Thanks for the patch. I added a commit with your line and added you (name and email) as the author of the commit. Git allows after all having separate authors and commiters for commits (which is used e.g. in the linux kernel where patch emails are still used). But I didn't push the commit yet because I'd like to get your permission to use your full name and email, which I found on b2mms. You might want to disagree for privacy purposes, then I'd change the commit author to your github nickname. Also, if you don't use your LMU email on github, it would be better adding your github email, so that github recognizes you as the author of the commit, even when I pushed it.

Btw, github has a feature where when the reviewer comments on a line of code, they can add a code suggestion and I could then accept this suggestion.

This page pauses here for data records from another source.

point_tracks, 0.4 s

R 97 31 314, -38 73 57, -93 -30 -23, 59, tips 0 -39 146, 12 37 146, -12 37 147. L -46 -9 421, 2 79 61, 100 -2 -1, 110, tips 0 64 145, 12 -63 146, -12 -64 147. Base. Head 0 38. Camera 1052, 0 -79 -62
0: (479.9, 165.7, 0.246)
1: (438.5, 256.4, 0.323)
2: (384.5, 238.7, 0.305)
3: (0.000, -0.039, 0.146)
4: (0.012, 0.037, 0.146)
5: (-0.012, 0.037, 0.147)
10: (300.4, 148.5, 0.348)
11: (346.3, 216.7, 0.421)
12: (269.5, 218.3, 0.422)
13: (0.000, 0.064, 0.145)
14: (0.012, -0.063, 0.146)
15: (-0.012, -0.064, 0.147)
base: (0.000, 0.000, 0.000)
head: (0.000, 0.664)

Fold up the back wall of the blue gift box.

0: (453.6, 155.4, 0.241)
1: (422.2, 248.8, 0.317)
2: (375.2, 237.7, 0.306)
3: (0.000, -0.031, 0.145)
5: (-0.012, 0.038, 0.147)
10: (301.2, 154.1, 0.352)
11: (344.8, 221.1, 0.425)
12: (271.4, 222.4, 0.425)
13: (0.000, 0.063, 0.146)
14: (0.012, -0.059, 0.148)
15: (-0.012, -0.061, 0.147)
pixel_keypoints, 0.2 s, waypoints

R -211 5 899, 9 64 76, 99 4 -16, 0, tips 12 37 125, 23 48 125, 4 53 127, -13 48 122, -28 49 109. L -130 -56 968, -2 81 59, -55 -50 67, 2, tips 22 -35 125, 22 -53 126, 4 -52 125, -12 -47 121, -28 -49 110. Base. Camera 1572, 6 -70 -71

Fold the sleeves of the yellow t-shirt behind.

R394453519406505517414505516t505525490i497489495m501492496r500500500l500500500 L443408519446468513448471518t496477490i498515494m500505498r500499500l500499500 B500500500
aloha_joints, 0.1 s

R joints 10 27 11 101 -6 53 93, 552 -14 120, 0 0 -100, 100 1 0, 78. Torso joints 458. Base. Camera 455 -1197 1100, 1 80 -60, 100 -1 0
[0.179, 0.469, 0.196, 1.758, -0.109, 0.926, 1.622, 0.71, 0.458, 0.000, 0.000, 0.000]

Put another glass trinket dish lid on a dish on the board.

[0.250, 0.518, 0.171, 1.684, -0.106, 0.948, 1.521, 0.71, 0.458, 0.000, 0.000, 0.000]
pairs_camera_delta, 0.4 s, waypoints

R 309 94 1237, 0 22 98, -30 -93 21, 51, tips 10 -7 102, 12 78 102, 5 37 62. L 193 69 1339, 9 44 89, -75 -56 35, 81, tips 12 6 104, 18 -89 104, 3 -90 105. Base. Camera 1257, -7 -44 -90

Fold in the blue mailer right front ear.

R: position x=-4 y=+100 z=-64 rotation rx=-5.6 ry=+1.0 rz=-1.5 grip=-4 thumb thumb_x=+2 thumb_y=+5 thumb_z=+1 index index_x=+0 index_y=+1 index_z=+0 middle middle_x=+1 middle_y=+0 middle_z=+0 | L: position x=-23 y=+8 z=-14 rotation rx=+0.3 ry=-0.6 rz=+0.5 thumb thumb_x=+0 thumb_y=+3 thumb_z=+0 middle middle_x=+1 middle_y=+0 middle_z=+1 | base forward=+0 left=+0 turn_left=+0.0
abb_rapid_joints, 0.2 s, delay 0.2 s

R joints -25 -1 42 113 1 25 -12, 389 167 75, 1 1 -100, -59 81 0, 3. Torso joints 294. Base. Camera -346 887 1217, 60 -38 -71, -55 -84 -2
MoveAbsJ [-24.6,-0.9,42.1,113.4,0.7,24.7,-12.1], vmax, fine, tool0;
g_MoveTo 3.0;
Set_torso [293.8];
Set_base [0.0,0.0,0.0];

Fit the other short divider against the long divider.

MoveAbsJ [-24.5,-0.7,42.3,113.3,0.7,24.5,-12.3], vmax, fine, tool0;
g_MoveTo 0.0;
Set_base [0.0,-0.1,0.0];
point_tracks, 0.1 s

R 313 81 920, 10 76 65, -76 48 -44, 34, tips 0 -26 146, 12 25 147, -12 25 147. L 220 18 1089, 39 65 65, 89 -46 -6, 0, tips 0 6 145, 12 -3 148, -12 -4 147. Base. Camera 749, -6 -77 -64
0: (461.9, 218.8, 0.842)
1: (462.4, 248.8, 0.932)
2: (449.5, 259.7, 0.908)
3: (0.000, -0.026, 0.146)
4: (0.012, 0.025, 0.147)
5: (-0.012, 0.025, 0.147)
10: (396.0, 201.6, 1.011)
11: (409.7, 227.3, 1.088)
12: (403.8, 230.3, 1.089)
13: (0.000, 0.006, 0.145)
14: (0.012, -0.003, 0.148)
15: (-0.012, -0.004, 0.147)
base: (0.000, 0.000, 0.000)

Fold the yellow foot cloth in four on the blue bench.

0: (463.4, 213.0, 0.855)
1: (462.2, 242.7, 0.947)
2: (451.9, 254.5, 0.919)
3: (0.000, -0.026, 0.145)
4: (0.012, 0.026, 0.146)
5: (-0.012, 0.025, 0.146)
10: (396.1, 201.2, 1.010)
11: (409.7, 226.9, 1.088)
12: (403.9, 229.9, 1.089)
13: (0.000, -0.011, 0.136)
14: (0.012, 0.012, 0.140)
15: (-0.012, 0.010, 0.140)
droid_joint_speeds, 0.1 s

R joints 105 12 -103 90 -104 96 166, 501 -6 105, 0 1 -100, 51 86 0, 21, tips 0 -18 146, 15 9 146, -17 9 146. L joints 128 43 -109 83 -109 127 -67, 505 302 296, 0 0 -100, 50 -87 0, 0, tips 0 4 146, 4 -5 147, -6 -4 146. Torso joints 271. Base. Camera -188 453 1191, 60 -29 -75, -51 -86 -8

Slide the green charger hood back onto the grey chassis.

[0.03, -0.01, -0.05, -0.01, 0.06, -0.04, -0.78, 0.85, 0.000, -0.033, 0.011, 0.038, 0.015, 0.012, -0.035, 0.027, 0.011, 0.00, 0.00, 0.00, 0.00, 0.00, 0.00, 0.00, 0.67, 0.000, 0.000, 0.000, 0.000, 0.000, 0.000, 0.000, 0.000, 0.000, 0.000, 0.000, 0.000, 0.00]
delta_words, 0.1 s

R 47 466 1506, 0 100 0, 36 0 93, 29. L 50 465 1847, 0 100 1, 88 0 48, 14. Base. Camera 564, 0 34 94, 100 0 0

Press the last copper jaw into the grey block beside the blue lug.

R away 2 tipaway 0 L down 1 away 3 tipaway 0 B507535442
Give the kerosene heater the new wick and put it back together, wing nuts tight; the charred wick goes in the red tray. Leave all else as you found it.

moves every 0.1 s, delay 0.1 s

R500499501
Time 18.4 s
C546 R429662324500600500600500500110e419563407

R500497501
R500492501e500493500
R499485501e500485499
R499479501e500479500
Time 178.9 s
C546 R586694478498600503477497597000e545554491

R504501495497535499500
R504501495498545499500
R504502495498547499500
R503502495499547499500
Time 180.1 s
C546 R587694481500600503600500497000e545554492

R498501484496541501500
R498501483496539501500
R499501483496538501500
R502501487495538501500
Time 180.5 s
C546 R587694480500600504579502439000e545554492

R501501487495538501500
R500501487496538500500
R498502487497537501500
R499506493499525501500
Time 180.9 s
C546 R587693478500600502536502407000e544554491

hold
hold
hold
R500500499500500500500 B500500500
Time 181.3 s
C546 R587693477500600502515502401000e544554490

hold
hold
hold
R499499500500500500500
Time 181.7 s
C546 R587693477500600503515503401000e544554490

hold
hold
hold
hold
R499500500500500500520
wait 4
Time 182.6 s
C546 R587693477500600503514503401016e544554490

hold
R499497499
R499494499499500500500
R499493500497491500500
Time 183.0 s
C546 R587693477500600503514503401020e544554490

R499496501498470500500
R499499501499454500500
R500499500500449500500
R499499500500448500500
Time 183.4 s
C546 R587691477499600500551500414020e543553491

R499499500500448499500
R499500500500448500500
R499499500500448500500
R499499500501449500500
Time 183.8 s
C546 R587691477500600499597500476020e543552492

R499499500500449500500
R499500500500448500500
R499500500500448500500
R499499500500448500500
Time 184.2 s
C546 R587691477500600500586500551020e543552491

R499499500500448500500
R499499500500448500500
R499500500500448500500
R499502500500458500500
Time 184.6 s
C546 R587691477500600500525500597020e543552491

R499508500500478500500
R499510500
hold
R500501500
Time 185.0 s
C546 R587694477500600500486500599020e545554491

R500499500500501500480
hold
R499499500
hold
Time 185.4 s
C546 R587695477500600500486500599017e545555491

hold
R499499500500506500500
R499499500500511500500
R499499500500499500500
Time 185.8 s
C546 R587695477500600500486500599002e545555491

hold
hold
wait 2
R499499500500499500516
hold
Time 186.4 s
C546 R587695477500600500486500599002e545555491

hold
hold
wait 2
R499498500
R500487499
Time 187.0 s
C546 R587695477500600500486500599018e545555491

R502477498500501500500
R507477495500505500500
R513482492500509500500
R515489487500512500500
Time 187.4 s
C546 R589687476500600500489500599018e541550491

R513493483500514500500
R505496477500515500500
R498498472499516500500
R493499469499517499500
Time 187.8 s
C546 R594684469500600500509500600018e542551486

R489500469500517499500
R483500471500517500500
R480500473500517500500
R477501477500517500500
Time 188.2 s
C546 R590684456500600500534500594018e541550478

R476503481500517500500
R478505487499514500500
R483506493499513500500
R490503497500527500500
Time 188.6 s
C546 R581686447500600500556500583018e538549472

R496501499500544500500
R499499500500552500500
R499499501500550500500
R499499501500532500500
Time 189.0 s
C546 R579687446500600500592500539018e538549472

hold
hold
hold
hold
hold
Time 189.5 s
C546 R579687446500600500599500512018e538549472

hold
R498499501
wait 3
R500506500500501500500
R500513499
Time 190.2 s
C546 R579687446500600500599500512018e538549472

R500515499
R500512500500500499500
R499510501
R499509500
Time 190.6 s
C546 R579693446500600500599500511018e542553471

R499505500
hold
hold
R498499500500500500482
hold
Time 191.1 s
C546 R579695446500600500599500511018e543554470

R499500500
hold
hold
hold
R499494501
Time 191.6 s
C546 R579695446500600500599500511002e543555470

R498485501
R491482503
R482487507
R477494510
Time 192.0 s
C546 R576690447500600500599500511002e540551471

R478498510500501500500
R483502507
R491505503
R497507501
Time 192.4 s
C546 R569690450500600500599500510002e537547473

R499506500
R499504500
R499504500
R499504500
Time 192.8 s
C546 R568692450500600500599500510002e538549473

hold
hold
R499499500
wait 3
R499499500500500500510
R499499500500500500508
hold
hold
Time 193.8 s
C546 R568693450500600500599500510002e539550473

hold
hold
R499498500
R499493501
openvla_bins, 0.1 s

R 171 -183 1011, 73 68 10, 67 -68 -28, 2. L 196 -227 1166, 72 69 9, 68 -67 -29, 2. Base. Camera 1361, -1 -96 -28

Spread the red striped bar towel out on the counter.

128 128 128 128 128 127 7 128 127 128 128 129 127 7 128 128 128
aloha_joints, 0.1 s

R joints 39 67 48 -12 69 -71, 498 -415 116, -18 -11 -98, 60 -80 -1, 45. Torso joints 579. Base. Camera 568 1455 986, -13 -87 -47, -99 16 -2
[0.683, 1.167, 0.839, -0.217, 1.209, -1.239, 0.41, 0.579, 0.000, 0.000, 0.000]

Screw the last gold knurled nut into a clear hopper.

But I don't like edits via github much, because editing in a proper editor/IDE results in better style you get syntax/style checking if you use a modern editor/IDE, which is not the case in github UI edits.

schmitca commented 1 year ago

Thank you @meliache, I added a suggestion.

meliache commented 1 year ago

@schmitca thanks for doing that so late. Can I use your full name from B2MMS in the contriburs list in the documentation?

schmitca commented 1 year ago

Sure, thank you! @meliache

meliache commented 1 year ago

@schmitca I now published this to PyPi as release 0.8.2, so if you install b2luigi with pip install b2luigi --upgrade, you should have the functionality available immediately.